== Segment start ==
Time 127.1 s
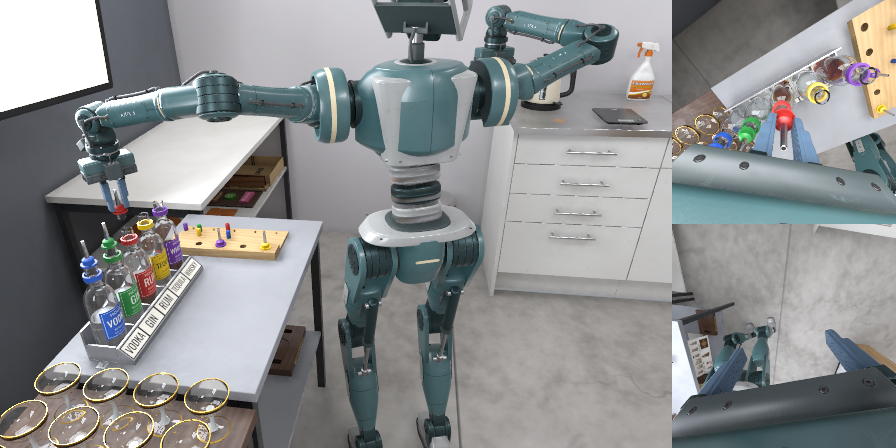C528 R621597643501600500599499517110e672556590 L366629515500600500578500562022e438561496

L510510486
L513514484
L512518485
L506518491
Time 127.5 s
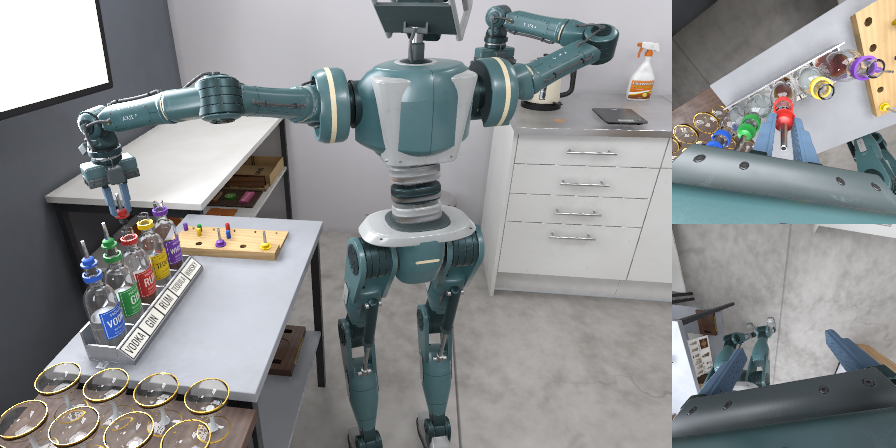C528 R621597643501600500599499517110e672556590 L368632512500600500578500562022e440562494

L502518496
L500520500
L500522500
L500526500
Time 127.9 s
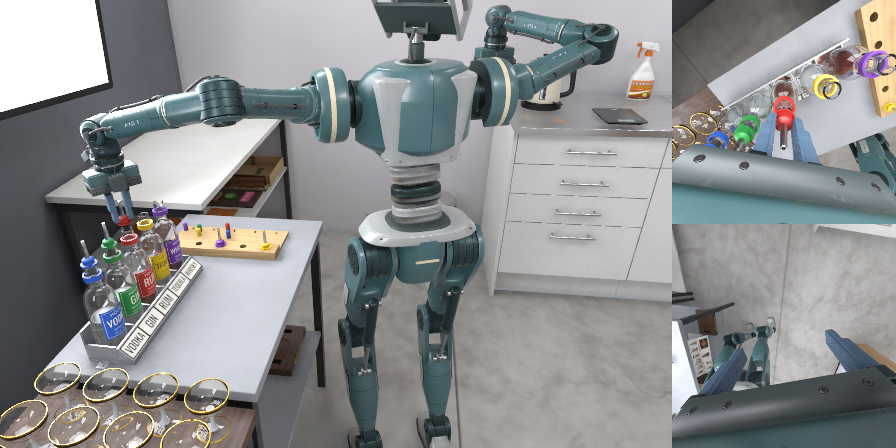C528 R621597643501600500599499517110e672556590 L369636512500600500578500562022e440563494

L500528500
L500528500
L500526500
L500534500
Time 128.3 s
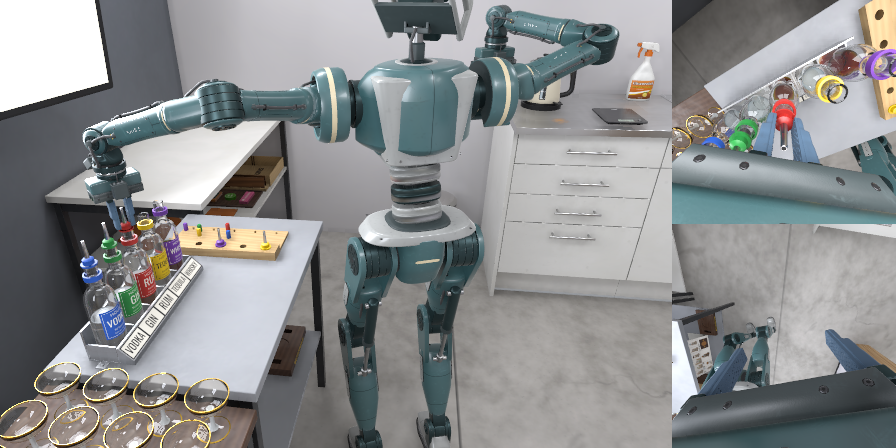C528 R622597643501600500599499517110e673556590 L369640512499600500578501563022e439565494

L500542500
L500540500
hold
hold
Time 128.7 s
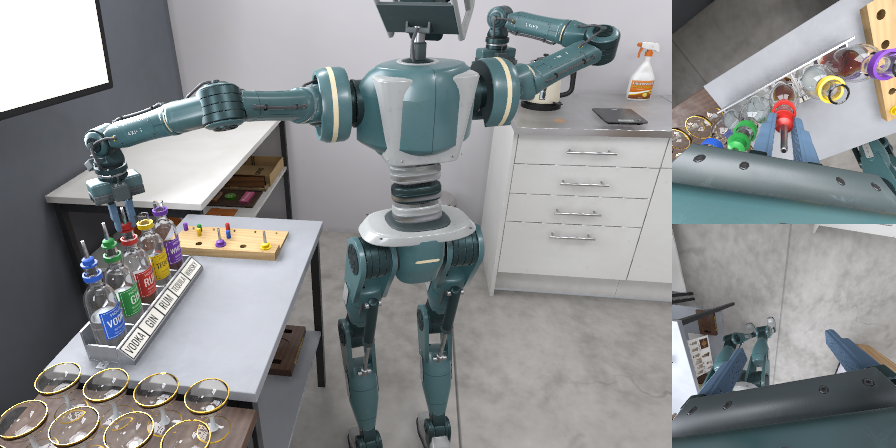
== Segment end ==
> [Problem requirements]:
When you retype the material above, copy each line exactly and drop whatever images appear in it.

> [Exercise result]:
Time 127.1 s
C528 R621597643501600500599499517110e672556590 L366629515500600500578500562022e438561496

L510510486
L513514484
L512518485
L506518491
Time 127.5 s
C528 R621597643501600500599499517110e672556590 L368632512500600500578500562022e440562494

L502518496
L500520500
L500522500
L500526500
Time 127.9 s
C528 R621597643501600500599499517110e672556590 L369636512500600500578500562022e440563494

L500528500
L500528500
L500526500
L500534500
Time 128.3 s
C528 R622597643501600500599499517110e673556590 L369640512499600500578501563022e439565494

L500542500
L500540500
hold
hold
Time 128.7 s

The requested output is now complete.